PoE, Cameras, and the Live Production Angle

One of the most practical benefits of AV over IP is what happens at the camera end. PTZ cameras with native NDI or SRT output, like the BZBGEAR BG-UPTZ-ND30X-W 30X NDI|HX PoE PTZ camera, can connect to a network with a single PoE cable that carries power, video, audio, and control. The same network drop that powers a wireless access point can deliver a broadcast-quality camera feed to a streaming encoder, production switcher, or recording platform anywhere on the network.

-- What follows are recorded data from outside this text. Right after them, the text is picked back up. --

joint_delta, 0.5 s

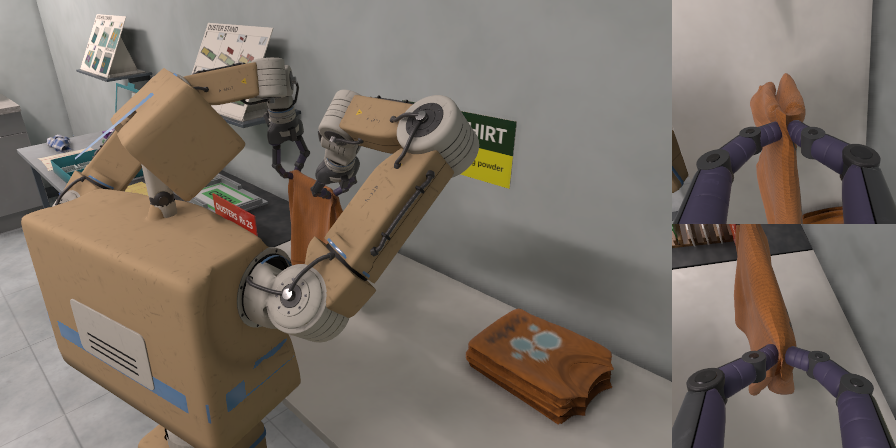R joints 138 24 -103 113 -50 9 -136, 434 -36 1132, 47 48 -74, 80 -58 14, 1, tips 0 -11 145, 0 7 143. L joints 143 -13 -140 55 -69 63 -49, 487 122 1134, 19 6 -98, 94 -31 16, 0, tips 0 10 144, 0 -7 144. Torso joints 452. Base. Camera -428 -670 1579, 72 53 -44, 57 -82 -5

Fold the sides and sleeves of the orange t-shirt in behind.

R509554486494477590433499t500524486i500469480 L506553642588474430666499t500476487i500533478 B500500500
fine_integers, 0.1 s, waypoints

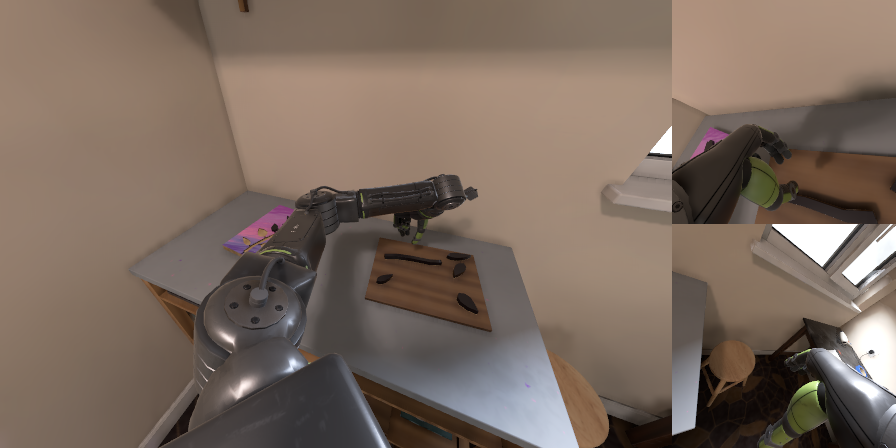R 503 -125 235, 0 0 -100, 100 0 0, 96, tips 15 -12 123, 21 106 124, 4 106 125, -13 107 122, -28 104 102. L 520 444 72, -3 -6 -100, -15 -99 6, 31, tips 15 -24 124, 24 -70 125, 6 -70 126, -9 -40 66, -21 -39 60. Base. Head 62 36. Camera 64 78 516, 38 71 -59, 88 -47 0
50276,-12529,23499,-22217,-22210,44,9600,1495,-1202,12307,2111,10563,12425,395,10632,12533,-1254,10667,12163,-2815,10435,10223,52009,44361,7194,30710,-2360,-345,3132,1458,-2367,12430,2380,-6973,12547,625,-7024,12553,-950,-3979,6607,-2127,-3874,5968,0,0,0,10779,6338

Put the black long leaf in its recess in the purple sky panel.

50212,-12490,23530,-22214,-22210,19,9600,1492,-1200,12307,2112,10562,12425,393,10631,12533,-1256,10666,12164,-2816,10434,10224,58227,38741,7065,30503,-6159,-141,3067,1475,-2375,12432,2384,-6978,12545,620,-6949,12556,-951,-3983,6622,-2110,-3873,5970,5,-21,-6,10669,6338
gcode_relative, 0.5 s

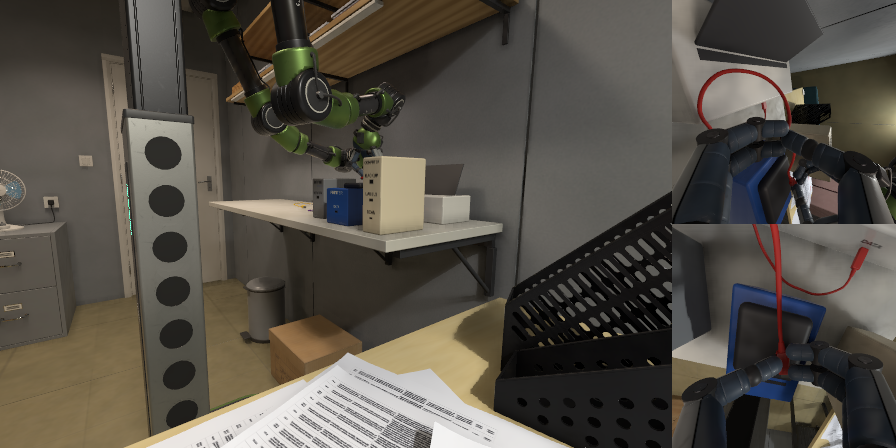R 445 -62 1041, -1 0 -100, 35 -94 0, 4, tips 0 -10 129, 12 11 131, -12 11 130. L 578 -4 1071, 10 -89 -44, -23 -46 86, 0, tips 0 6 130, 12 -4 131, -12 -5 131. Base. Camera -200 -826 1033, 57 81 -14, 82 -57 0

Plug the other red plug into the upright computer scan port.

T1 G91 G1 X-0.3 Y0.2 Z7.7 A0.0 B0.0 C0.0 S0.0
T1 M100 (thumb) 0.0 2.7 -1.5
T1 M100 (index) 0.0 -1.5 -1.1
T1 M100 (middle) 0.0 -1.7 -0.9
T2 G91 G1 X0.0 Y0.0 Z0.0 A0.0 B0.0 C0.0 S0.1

That single-cable workflow is why live production — sports, worship, corporate webcasts, distance learning — has moved to IP-native cameras faster than almost any other vertical. The cable plant is simpler, the camera count is more flexible, and the same infrastructure that carries the cameras can also carry playback, graphics, and return feeds.
Where AV over IP Fits — and Where Baseband Still Wins
AV over IP is the right answer when scale, flexibility, or distance matters. A 200-display campus digital signage network, a 16-camera live production environment, a multi-room corporate floor with shared sources, a video wall fed from dozens of sources across a building — these are projects that would be painful or impossible with traditional matrix switching.
Baseband HDMI or HDBaseT still wins on simplicity and cost in small, fixed installations. A four-source, four-display conference room with no plans to grow does not need an IP backbone to do its job well. The signal path is shorter, the troubleshooting is more familiar, and the total cost is often lower. The right question is not whether AV over IP is “better.” It is whether the project’s scale, flexibility, and future-proofing requirements justify the network complexity.
Where to Begin
For an integrator or end user designing a first AV over IP project, the practical starting point is to define three things up front: the number of sources and destinations, the required image quality and latency, and the existing or planned network infrastructure. Those three answers will narrow the field to one or two ecosystems quickly. From there, the right manufacturer’s certified switch list, an experienced commissioning partner, and a clear control system specification are the rest of the recipe.
At AVProSupply, we work with integrators on AV over IP projects across every scale — from single-room corporate huddle systems to enterprise-wide deployments — and the most consistent advice we can give is this: the architecture is mature, the products are excellent, and the failures almost always come down to a network that was treated as an afterthought.
The future of AV signal distribution is on the network. The question for your next project is no longer whether to consider an IP architecture. It is which one fits the workflow, the budget, and the room it has to grow into.